「テレワァク与太話」感想&評価~当初から1巻完結予定だったシンプルな良作ラブコメ、あらすじ、登場人物解説など~


 今回は「あせとせっけん」の山田金鉄先生が「モーニング」で連載していたラブコメ「テレワァク与太話」について解説します。

 この作品はSEの主人公がテレワークが切っ掛けでお隣の女性と知り合い、結婚するまでを描いた物語。

 一話一話が短くて読みやすく、非常に人気があったのですが、当初から1巻完結予定だったということで僅か20話で連載を終了しています(打ち切りではありません)。

 本記事では「テレワァク与太話」のあらすじや登場人物の解説を踏まえ、その魅力を語ってまいります。

「テレワァク与太話」あらすじ

 主人公はブラック企業でSEとして働く男、三橋残。

 この三橋が突然会社からいつまで続くとも分からないテレワークを命じられたところから物語は始まります。

 それまで片道1時間15分かけて通勤し、家はただ眠る場所でしかなかった三橋ですが、テレワークを始めたことで生活環境は劇的に変化。

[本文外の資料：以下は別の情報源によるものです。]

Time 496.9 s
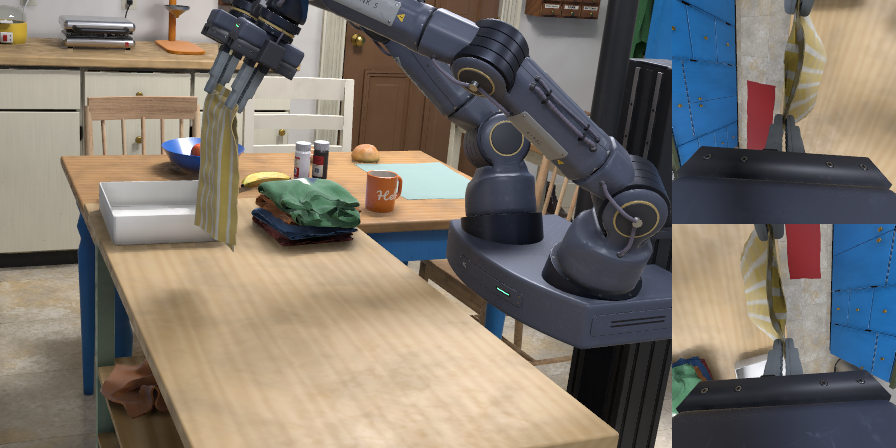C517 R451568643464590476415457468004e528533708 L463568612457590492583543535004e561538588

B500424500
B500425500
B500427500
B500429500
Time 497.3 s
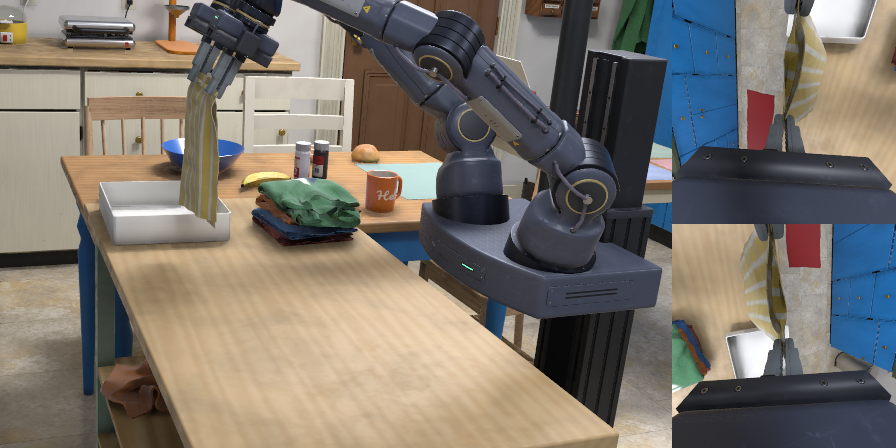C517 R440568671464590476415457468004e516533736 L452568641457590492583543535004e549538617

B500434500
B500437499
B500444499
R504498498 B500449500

 僅か1か月で、体調も住居環境も大幅な改善に成功しました。

 そんな折、ベランダで初めて顔を合わせたのがお隣に住む女性。

 これが後の妻となる泉奈津との出会いでした。

 大学院で考古学を専攻しているという奈津。

 明るく気さくで微妙に距離感の近い彼女に、それまでほとんど女性と縁のなかった三橋は日々振り回され、頭を抱えることに。

 特別劇的な出来事があるわけではなく、ただお隣さん同士少し距離の近い交流を持つ中で、徐々に距離を縮めていく三橋と奈津。

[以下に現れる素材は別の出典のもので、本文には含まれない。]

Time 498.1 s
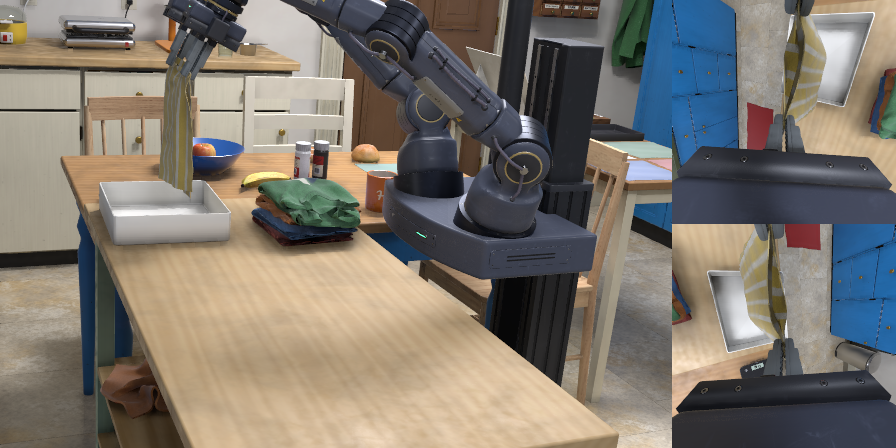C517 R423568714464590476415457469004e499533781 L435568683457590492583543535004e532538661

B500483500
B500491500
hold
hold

 そして三橋が奈津への好意を自覚した時、些細なやり取りから不意に奈津は三橋にキスをします。

「……ああ、いけたわ」

 ごく自然に、奈津から異性としてみていた告げられる三橋。

 彼はその返答として夏にキスを返します。

 その後も徐々に距離を詰めて行く二人でしたが、奈津は発掘調査プロジェクトで1か月ほど海外に行ってしまいました。

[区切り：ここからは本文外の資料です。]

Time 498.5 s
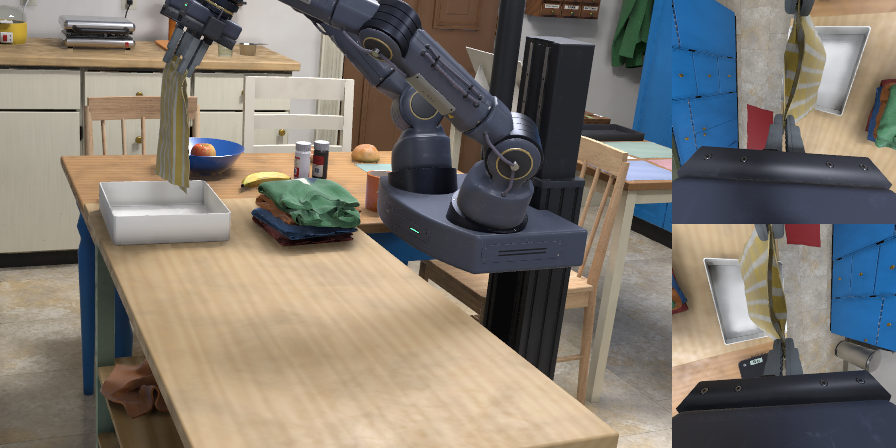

 しかしほんの1か月だと言っていた彼女は、いつまで経っても帰ってこず……

 

 想いが抑えきれなくなった三橋は奈津に会うため37時間かけてペルーまで向かいます。

 そして再会した奈津に改めて好きだと伝えました。

 これが転機となり三橋はホワイト企業に転職し、頻繁に海外にいる奈津に会いに行くように。

 そしてさらに数年後、何かあった時に部外者と思われないよう、すぐに駆け付けられるよう、二人は結婚という選択肢を選びました。


「テレワァク与太話」主な登場人物

三橋残(みつはしのこる)

 本作の主人公でブラック企業勤めのSE。

 テレワークを始めたことで通勤時間が無くなり、生活の質が劇的に改善、隣人の女性と出会い後に転職、結婚までしてしまう男。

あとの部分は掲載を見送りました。